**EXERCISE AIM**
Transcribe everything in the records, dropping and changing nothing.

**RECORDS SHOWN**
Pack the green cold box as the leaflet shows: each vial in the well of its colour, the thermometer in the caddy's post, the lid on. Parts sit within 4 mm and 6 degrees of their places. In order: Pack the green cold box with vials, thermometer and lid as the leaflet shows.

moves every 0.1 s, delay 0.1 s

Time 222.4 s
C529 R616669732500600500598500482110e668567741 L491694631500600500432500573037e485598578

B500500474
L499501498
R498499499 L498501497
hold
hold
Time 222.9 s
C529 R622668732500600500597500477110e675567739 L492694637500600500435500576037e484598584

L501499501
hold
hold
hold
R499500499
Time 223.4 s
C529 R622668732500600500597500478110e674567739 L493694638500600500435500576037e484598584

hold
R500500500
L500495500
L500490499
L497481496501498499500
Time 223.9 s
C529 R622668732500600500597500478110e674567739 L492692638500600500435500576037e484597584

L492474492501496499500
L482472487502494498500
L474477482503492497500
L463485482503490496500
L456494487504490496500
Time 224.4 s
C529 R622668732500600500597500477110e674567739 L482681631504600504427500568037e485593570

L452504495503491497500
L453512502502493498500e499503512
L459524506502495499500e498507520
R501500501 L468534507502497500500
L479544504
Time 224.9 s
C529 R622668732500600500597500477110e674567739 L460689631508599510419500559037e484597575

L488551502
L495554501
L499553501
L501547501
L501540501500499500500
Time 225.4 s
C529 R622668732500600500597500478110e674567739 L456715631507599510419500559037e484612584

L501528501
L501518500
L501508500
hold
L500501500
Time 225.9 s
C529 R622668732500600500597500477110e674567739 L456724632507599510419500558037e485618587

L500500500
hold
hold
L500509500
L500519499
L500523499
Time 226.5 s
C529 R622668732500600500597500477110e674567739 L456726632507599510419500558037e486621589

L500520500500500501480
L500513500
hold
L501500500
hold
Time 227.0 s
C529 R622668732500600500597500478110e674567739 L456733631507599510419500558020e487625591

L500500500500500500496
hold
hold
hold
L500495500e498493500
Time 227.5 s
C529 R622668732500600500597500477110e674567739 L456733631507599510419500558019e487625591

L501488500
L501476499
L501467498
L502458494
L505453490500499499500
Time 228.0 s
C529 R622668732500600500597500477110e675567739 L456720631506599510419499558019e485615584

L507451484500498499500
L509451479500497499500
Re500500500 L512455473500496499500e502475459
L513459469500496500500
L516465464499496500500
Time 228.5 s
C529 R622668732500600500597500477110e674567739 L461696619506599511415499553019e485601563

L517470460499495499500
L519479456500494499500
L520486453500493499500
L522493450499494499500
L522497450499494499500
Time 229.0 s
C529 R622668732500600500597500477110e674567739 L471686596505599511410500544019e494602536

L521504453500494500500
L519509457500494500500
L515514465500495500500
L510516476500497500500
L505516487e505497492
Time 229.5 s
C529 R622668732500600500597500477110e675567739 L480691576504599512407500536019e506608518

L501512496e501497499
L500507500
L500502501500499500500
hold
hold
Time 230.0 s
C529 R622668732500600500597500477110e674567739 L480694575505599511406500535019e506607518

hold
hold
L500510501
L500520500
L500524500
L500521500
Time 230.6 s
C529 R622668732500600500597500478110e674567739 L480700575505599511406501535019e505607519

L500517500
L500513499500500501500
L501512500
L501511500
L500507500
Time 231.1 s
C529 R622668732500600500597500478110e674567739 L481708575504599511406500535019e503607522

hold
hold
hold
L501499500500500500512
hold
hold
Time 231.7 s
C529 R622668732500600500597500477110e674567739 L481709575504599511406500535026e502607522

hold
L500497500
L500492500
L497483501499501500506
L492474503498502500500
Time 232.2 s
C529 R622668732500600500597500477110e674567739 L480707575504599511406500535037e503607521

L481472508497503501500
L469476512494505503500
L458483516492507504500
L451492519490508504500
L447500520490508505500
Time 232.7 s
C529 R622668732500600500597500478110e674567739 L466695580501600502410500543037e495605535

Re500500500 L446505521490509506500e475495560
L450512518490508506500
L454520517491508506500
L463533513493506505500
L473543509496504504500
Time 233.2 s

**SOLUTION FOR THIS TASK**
Pack the green cold box as the leaflet shows: each vial in the well of its colour, the thermometer in the caddy's post, the lid on. Parts sit within 4 mm and 6 degrees of their places. In order: Pack the green cold box with vials, thermometer and lid as the leaflet shows.

moves every 0.1 s, delay 0.1 s

Time 222.4 s
C529 R616669732500600500598500482110e668567741 L491694631500600500432500573037e485598578

B500500474
L499501498
R498499499 L498501497
hold
hold
Time 222.9 s
C529 R622668732500600500597500477110e675567739 L492694637500600500435500576037e484598584

L501499501
hold
hold
hold
R499500499
Time 223.4 s
C529 R622668732500600500597500478110e674567739 L493694638500600500435500576037e484598584

hold
R500500500
L500495500
L500490499
L497481496501498499500
Time 223.9 s
C529 R622668732500600500597500478110e674567739 L492692638500600500435500576037e484597584

L492474492501496499500
L482472487502494498500
L474477482503492497500
L463485482503490496500
L456494487504490496500
Time 224.4 s
C529 R622668732500600500597500477110e674567739 L482681631504600504427500568037e485593570

L452504495503491497500
L453512502502493498500e499503512
L459524506502495499500e498507520
R501500501 L468534507502497500500
L479544504
Time 224.9 s
C529 R622668732500600500597500477110e674567739 L460689631508599510419500559037e484597575

L488551502
L495554501
L499553501
L501547501
L501540501500499500500
Time 225.4 s
C529 R622668732500600500597500478110e674567739 L456715631507599510419500559037e484612584

L501528501
L501518500
L501508500
hold
L500501500
Time 225.9 s
C529 R622668732500600500597500477110e674567739 L456724632507599510419500558037e485618587

L500500500
hold
hold
L500509500
L500519499
L500523499
Time 226.5 s
C529 R622668732500600500597500477110e674567739 L456726632507599510419500558037e486621589

L500520500500500501480
L500513500
hold
L501500500
hold
Time 227.0 s
C529 R622668732500600500597500478110e674567739 L456733631507599510419500558020e487625591

L500500500500500500496
hold
hold
hold
L500495500e498493500
Time 227.5 s
C529 R622668732500600500597500477110e674567739 L456733631507599510419500558019e487625591

L501488500
L501476499
L501467498
L502458494
L505453490500499499500
Time 228.0 s
C529 R622668732500600500597500477110e675567739 L456720631506599510419499558019e485615584

L507451484500498499500
L509451479500497499500
Re500500500 L512455473500496499500e502475459
L513459469500496500500
L516465464499496500500
Time 228.5 s
C529 R622668732500600500597500477110e674567739 L461696619506599511415499553019e485601563

L517470460499495499500
L519479456500494499500
L520486453500493499500
L522493450499494499500
L522497450499494499500
Time 229.0 s
C529 R622668732500600500597500477110e674567739 L471686596505599511410500544019e494602536

L521504453500494500500
L519509457500494500500
L515514465500495500500
L510516476500497500500
L505516487e505497492
Time 229.5 s
C529 R622668732500600500597500477110e675567739 L480691576504599512407500536019e506608518

L501512496e501497499
L500507500
L500502501500499500500
hold
hold
Time 230.0 s
C529 R622668732500600500597500477110e674567739 L480694575505599511406500535019e506607518

hold
hold
L500510501
L500520500
L500524500
L500521500
Time 230.6 s
C529 R622668732500600500597500478110e674567739 L480700575505599511406501535019e505607519

L500517500
L500513499500500501500
L501512500
L501511500
L500507500
Time 231.1 s
C529 R622668732500600500597500478110e674567739 L481708575504599511406500535019e503607522

hold
hold
hold
L501499500500500500512
hold
hold
Time 231.7 s
C529 R622668732500600500597500477110e674567739 L481709575504599511406500535026e502607522

hold
L500497500
L500492500
L497483501499501500506
L492474503498502500500
Time 232.2 s
C529 R622668732500600500597500477110e674567739 L480707575504599511406500535037e503607521

L481472508497503501500
L469476512494505503500
L458483516492507504500
L451492519490508504500
L447500520490508505500
Time 232.7 s
C529 R622668732500600500597500478110e674567739 L466695580501600502410500543037e495605535

Re500500500 L446505521490509506500e475495560
L450512518490508506500
L454520517491508506500
L463533513493506505500
L473543509496504504500
Time 233.2 s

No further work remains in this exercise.